- Interactive map of Dieci Boutique Restaurant

Restaurant information
- Established: 14 May 2021
- Owners: Gianfranco Chiarini, Anna Chiarini, Jimmy Beasley
- Head chef: Gianfranco Chiarini
- Food type: Tasting menu, seasonal, Bulgarian cuisine
- Dress code: Smart casual
- Location: Devino, Bulgaria
- Reservations: Required
- Website: dieciboutique.com

= Dieci Boutique Restaurant =

Dieci Boutique Restaurant is a fine dining establishment located in the village of Devino, Bulgaria. The restaurant was founded by chef Gianfranco Chiarini, his wife and sommelier Anna Chiarini, and business partner Jimmy Beasley. In 2026, it was named Restaurant of the Year Aqua Panna & S.Pellegrino at the Bacchus Restaurant of the Year awards in Sofia.

== History ==
The restaurant is housed in a structure that formerly served as a local elementary school, originally built around 120 years ago and left unused since the late 1990s following the dissolution of the Soviet Union.

In 2025, it received a three-star rating from the Sustainable Restaurant Association based in London, as the only 100% sustainable restaurant in Bulgaria at that time. Green Key International, headquartered in Copenhagen, named it the most sustainable restaurant in Eastern Europe for that year.

In 2026, the restaurant renewed its Green Key environmental certification.

In 2026, the restaurant was included in the La Liste Top 1000 restaurants in the world.

In 2026, Dieci Boutique Restaurant became the official headquarters of the Bailliage de Bulgarie of La Chaîne des Rôtisseurs, the Bulgarian chapter of the international gastronomic society founded in 1248.

In 2026, Dieci Boutique Restaurant received the Ospitalità Italiana certification, awarded by the Italian Chambers of Commerce to restaurants outside Italy that meet established standards of authenticity, quality, and Italian hospitality.

In 2026, Dieci's chef-owner Gianfranco Chiarini was admitted to the Associazione Italiana Ambasciatori del Gusto (Ambasciatori del Gusto), an Italian association founded in 2016 that brings together professionals dedicated to promoting Italian gastronomy, hospitality, and food culture. Its membership includes three-Michelin-starred chefs Massimo Bottura, Antonino Cannavacciuolo, Enrico Bartolini, Niko Romito and Giancarlo Perbellini, as well as Carlo Cracco and Andrea Berton. Chiarini's admission was formally marked at a ceremony in Milan on 30 July 2026, where he was welcomed by the association's president, chef Alessandro Gilmozzi.

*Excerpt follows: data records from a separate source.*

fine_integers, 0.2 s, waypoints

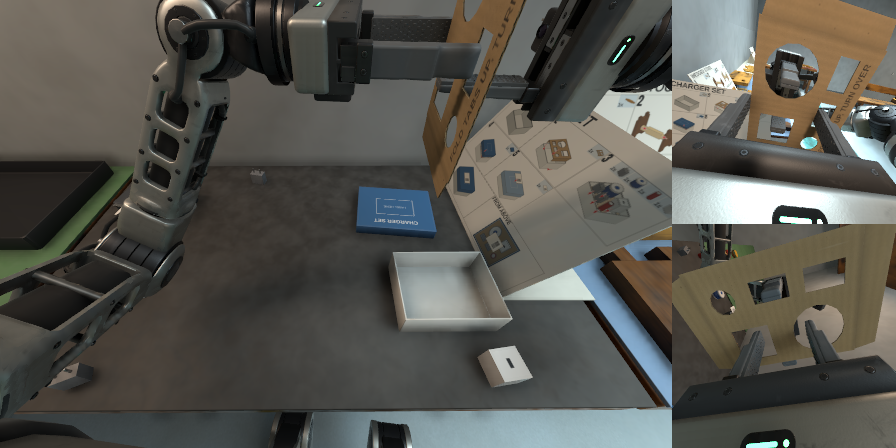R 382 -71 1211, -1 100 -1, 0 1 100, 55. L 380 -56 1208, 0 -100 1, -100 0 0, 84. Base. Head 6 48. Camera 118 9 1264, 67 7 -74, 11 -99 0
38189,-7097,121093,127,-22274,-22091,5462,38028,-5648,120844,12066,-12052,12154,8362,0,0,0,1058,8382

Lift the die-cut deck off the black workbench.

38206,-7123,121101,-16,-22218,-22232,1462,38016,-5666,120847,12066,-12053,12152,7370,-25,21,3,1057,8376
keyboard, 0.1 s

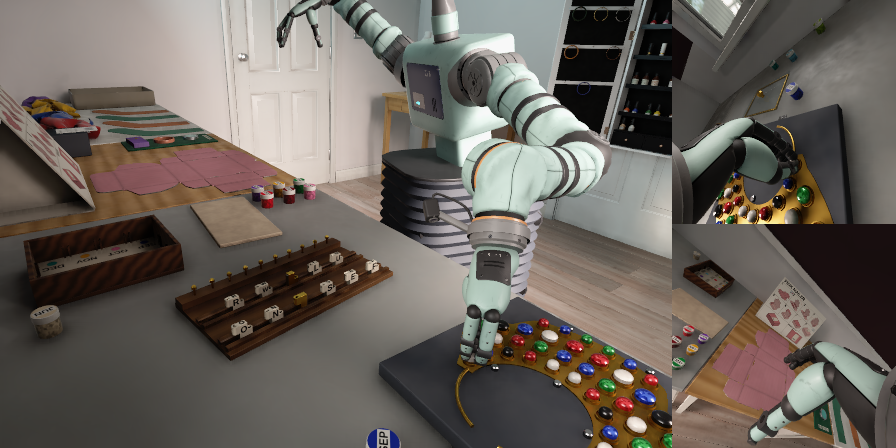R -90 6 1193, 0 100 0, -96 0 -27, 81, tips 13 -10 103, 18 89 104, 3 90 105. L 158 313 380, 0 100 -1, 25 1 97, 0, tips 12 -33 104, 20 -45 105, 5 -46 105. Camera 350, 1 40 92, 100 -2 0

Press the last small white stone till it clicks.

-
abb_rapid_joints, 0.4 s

In August 2026, Dieci became the first Bulgarian restaurant to be included in the We're Smart Green Guide with a rating of three radishes. The guide defines a three-radish restaurant as vegetable-forward, with an additional focus on sustainability.

National broadcaster NOVA TV has reported that Dieci may become the first restaurant in Bulgaria to receive a Michelin star when the Michelin Guide expands into the country.

In 2026, Dieci Boutique Restaurant was named Restaurant of the Year Aqua Panna & S.Pellegrino at the annual awards organized by Bacchus magazine, held in Sofia on 12 March 2026.

=== Concept and operations ===
It operates on a small scale, offering a 10-course seasonal tasting menu to no more than 10 guests per evening. The menu is strictly farm-to-table and composed exclusively of Bulgarian ingredients. Water is sourced from a natural deep well, and renovations included the use of eco-friendly materials, including hemp-based insulation and carpeting. It processes its own food waste and recycles plastic, glass, metal, and paper materials. It became energy-independent and zero-waste in 2024.

== Publications ==
In 2023, the restaurant published a book titled One of a Kind, detailing its philosophy, design, and culinary approach.
In early 2026, Dieci Boutique Restaurant published a second book, Dieci & Beyond, documenting aspects of its sustainability practices and a selection of its recipes; the book is listed on the publisher’s platform.